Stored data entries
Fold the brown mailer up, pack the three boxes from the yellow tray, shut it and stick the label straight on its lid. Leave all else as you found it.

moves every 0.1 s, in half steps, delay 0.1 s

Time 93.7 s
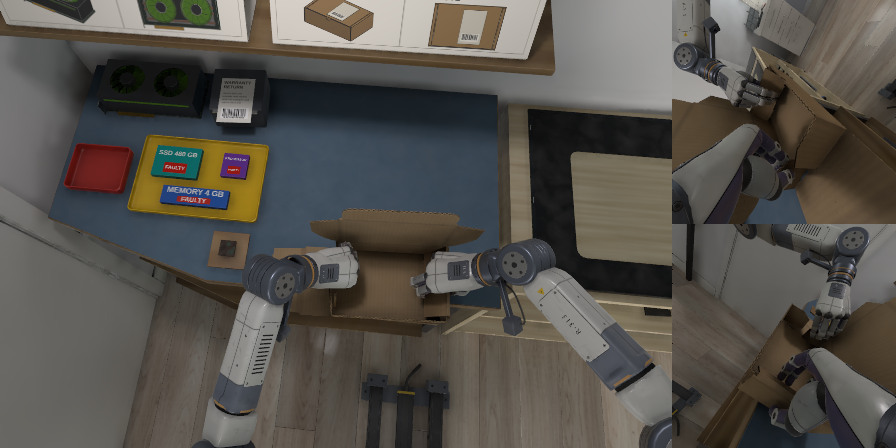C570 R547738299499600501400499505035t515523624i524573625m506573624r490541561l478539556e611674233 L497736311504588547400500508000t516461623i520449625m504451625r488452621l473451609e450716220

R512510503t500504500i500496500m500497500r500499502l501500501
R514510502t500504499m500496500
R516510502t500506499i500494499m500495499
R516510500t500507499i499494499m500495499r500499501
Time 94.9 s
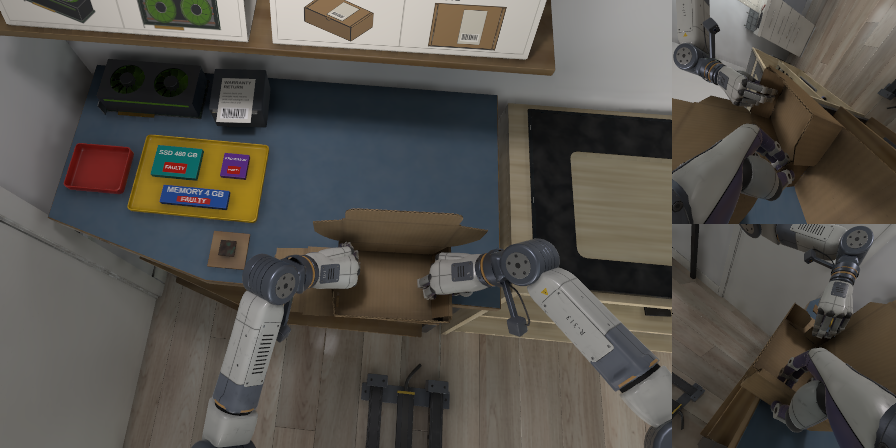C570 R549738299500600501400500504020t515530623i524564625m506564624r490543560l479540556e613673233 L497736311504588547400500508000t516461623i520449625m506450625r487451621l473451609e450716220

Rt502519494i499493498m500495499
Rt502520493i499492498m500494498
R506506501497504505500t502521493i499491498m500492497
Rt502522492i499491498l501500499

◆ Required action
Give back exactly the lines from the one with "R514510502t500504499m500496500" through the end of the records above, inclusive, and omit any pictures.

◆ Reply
R514510502t500504499m500496500
R516510502t500506499i500494499m500495499
R516510500t500507499i499494499m500495499r500499501
Time 94.9 s
C570 R549738299500600501400500504020t515530623i524564625m506564624r490543560l479540556e613673233 L497736311504588547400500508000t516461623i520449625m506450625r487451621l473451609e450716220

Rt502519494i499493498m500495499
Rt502520493i499492498m500494498
R506506501497504505500t502521493i499491498m500492497
Rt502522492i499491498l501500499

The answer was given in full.